Extending SILAC to Proteomics of Plant Cell Lines

Cell Culture and Protein Extraction for Arabidopsis thaliana Cells

Cell suspension cultures were generated from leaves of Arabidopsis (cv Columbia) plants grown under sterile conditions. Calli obtained on 1% agar plates containing 1.2a medium were transferred to a liquid 1.2a medium (200 mL without agar in 500-mL Erlenmeyer flasks) and grown at 26°C in the dark on a rotary shaker (Infors; 130 rpm). New medium was added every week. This suspension culture was taken as stock for repeated callus formation as described previously (Barjaktarović et al., 2007). The Lys uptake of the cells was tested by adding the amino acid to the medium, monitoring the Lys content daily by HPLC analysis of aliquots, and adjusting it if necessary. For SILAC labeling, the cells of a 6- to 7-d-old stock culture were transferred to a 1.2a medium with 10 mM ammonium nitrate as the sole nitrogen source. This medium was supplemented daily with either 350 μM Lys-4 (4.4.5.5.-²H₄) or Lys-8 (¹³C₆¹⁵N₂) (Cambridge Isotope Laboratories).
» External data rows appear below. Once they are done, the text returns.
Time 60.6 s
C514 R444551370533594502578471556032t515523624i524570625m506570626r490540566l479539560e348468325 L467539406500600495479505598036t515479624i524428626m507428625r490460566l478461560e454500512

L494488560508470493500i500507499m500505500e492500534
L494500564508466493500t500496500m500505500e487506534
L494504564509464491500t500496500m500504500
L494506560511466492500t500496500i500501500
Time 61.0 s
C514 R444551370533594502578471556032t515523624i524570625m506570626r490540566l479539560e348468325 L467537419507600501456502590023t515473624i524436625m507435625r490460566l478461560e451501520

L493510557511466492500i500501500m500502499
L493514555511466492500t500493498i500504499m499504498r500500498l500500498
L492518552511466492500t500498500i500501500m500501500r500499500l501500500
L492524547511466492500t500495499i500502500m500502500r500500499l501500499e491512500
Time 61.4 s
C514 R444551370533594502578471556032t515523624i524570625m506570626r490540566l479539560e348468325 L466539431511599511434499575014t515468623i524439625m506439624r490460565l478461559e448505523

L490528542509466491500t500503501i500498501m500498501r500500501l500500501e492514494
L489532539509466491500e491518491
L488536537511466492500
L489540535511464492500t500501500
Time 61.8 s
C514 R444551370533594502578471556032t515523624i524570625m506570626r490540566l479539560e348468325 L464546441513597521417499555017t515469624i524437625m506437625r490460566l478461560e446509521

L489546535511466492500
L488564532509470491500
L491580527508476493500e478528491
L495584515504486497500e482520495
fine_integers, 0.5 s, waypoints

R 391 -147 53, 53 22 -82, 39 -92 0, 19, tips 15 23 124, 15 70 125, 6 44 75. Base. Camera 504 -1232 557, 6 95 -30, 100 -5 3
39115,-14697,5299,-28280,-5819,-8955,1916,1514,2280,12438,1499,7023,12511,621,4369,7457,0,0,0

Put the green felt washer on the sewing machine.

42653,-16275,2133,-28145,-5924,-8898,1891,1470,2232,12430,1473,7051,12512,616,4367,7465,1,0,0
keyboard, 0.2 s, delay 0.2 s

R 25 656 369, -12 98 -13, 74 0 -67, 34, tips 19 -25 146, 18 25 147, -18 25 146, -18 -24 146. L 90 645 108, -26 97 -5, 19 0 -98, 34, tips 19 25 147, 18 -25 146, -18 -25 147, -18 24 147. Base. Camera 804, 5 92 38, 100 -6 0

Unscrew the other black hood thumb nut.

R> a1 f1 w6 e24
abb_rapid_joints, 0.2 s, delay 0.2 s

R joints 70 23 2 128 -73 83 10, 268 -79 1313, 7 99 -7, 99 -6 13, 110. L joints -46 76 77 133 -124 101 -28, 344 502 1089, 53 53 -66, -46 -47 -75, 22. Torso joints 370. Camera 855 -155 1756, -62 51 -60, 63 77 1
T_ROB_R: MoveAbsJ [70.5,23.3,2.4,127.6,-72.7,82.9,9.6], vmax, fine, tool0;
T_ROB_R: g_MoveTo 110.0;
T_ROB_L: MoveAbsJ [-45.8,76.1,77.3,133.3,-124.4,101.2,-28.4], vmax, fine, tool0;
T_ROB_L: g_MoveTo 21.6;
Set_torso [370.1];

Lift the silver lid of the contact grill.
The cells for experiments 1 to 6 were labeled for 7 d and then harvested by filtration and frozen at −80°C. The cells for the experiments 7 to 12 were labeled for 12 d (5 d into the labeling, they were transferred to fresh SILAC media and harvested after additional 7 d of growth). The green cell culture was cultivated under constant light in 1.2a medium with 10 mM ammonium nitrate and 1% Suc.

Protein extraction was based on the method of Niini et al. (1996) and performed according to Barjaktarović et al. (2007) with some modifications. After extraction in lysis buffer, 2.5 mL phenol (BioUltra; Sigma-Aldrich) was added to the sample and shaken for 30 min on ice. After centrifugation, the phenolic phase was washed twice with lysis buffer and proteins precipitated with 5 volumes of acetone. Proteins were pelleted by centrifugation and resuspended in a small volume of denaturation buffer (6 M urea, 2 M thiourea, 10 mM Tris, pH 8.0).

Cell Culture and Protein Preparation for Mammalian Control Cells

Human HuH7 cells were grown under standard conditions using Dulbecco’s modified Eagle’s medium lacking the amino acids Lys and Arg (PAA Laboratories). The medium was supplemented with dialyzed serum (Gibco), l-Gln, antibiotics (penicillin and streptomycin [Gibco], 1% [w/v] each), and the amino acids l-Lys and l-Arg. The unlabeled amino acids (Lys-0 and Arg-0; Sigma-Aldrich) were used for the light SILAC culture, the stable isotope-containing variants Lys-4 and Arg-6 were used for the medium-heavy SILAC culture, and Lys-8 and Arg-10 were used for the heavy SILAC culture. All SILAC amino acids were purchased from Cambridge Isotope Laboratories.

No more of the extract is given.